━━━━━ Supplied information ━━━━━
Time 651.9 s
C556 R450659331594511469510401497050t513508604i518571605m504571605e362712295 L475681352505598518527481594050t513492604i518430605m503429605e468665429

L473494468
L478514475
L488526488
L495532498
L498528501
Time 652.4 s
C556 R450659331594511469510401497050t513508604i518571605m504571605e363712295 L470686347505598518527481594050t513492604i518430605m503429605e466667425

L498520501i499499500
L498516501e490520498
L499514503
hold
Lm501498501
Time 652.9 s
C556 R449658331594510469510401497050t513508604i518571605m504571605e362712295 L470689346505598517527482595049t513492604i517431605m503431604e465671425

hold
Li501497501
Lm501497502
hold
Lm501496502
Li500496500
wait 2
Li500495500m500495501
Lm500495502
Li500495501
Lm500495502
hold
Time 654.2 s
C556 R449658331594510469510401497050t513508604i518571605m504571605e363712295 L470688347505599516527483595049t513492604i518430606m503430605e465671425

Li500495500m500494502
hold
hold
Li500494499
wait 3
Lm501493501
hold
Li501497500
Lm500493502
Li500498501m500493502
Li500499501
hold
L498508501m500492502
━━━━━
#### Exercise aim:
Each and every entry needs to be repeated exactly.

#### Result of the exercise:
Time 651.9 s
C556 R450659331594511469510401497050t513508604i518571605m504571605e362712295 L475681352505598518527481594050t513492604i518430605m503429605e468665429

L473494468
L478514475
L488526488
L495532498
L498528501
Time 652.4 s
C556 R450659331594511469510401497050t513508604i518571605m504571605e363712295 L470686347505598518527481594050t513492604i518430605m503429605e466667425

L498520501i499499500
L498516501e490520498
L499514503
hold
Lm501498501
Time 652.9 s
C556 R449658331594510469510401497050t513508604i518571605m504571605e362712295 L470689346505598517527482595049t513492604i517431605m503431604e465671425

hold
Li501497501
Lm501497502
hold
Lm501496502
Li500496500
wait 2
Li500495500m500495501
Lm500495502
Li500495501
Lm500495502
hold
Time 654.2 s
C556 R449658331594510469510401497050t513508604i518571605m504571605e363712295 L470688347505599516527483595049t513492604i518430606m503430605e465671425

Li500495500m500494502
hold
hold
Li500494499
wait 3
Lm501493501
hold
Li501497500
Lm500493502
Li500498501m500493502
Li500499501
hold
L498508501m500492502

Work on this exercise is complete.